Volume spikes: Tuesday’s data is 10x larger than Monday’s. Your pipeline, sized for Monday, runs out of memory or exceeds its timeout window. Black Friday, end-of-quarter pushes, marketing campaign launches — all create volume spikes that expose capacity assumptions you did not know you had.
Partial failures: 99.8% of records process fine. The 0.2% that fail take down the entire batch because there is no isolation between records. A single null value in a field your code assumed would always be populated throws an exception that propagates up and kills the whole run.
Dependency failures: The API you call is down, the database connection pool is exhausted, or the S3 bucket permissions changed. External dependencies are inherently unreliable, and any pipeline that treats them as always-available will fail when they are not.
Silent corruption: The pipeline completes successfully but produces wrong results. No error, no alert. You discover it three weeks later when a quarterly report looks off. This is the most dangerous failure mode because it erodes trust in the entire data platform.

Each of these requires a different mitigation strategy. Let us work through them systematically.

Schema Validation at the Boundary

The single most impactful change you can make to any pipeline is to validate schemas at every ingestion point. Not just “is this valid JSON” but “does this match the contract I expect.” The goal is to catch schema drift at the boundary of your system, before bad data propagates through transformation logic and produces confusing errors downstream.

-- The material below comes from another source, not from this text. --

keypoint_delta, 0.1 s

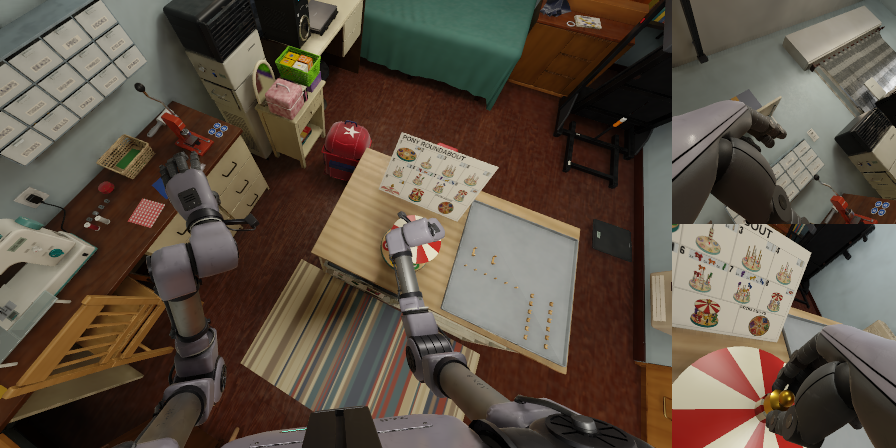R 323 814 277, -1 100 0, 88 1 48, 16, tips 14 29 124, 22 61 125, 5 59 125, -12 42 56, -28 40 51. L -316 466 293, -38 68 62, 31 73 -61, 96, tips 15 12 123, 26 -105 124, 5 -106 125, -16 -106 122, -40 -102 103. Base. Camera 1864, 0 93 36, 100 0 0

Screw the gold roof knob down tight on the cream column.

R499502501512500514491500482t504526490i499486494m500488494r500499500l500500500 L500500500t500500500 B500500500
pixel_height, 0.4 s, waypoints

We use Pydantic for Python pipelines and JSON Schema for language-agnostic validation. The pattern looks like this:

from pydantic import BaseModel, validator
from typing import Optional
from datetime import datetime

class OrderRecord(BaseModel):
    order_id: str
    customer_id: str
    total_amount: float
    currency: str
    created_at: datetime
    line_items: list
    status: str

    @validator('total_amount')
    def amount_must_be_positive(cls, v):
        if v < 0:
            raise ValueError('total_amount cannot be negative')
        return v

    @validator('currency')
    def currency_must_be_valid(cls, v):
        valid = {'USD', 'EUR', 'GBP', 'PKR'}
        if v not in valid:
            raise ValueError(f'Unknown currency: {v}')
        return v

def ingest_orders(raw_records: list[dict]) -> tuple[list[OrderRecord], list[dict]]:
    valid = []
    rejected = []
    for record in raw_records:
        try:
            valid.append(OrderRecord(**record))
        except Exception as e:
            rejected.append({
                'record': record,
                'error': str(e),
                'timestamp': datetime.utcnow().isoformat()
            })
    return valid, rejected

The critical design choice here: validation produces two streams, not an exception. Valid records continue processing. Invalid records go to a dead-letter queue (DLQ) for inspection. The pipeline never stops because of bad data. It quarantines it and keeps moving.

We typically set alerts when the rejection rate exceeds a threshold. If more than 2% of records in a batch are rejected, something systemic changed upstream and a human should investigate. Below that threshold, it is normal noise — data is always messy, and a handful of malformed records in every batch is expected. The important thing is that the pipeline does not crash because of them.

One subtlety worth noting: the DLQ itself needs monitoring. We have seen cases where rejected records accumulated for weeks without anyone looking at them. Eventually, someone realized that a critical data source had been silently failing for a month. Set up a daily digest that reports DLQ depth by source, and escalate if the queue grows beyond a configurable threshold.

Idempotency: The Foundation of Reliability

Every operation in your pipeline should be safe to retry. This sounds obvious, but most pipelines violate it in subtle ways. Consider a pipeline that reads 10,000 records from an API, transforms them, and inserts them into a database. If the insert step fails halfway through, you have inserted 5,000 records. Retrying from the beginning will duplicate those 5,000 records. Now you have corrupt data and no error to show for it.

The fix is to make every write operation idempotent. For database inserts, use UPSERT (or INSERT ... ON CONFLICT DO UPDATE in PostgreSQL). For file writes, use deterministic filenames based on the data content, not timestamps. For API calls, use idempotency keys that the receiving system can deduplicate against.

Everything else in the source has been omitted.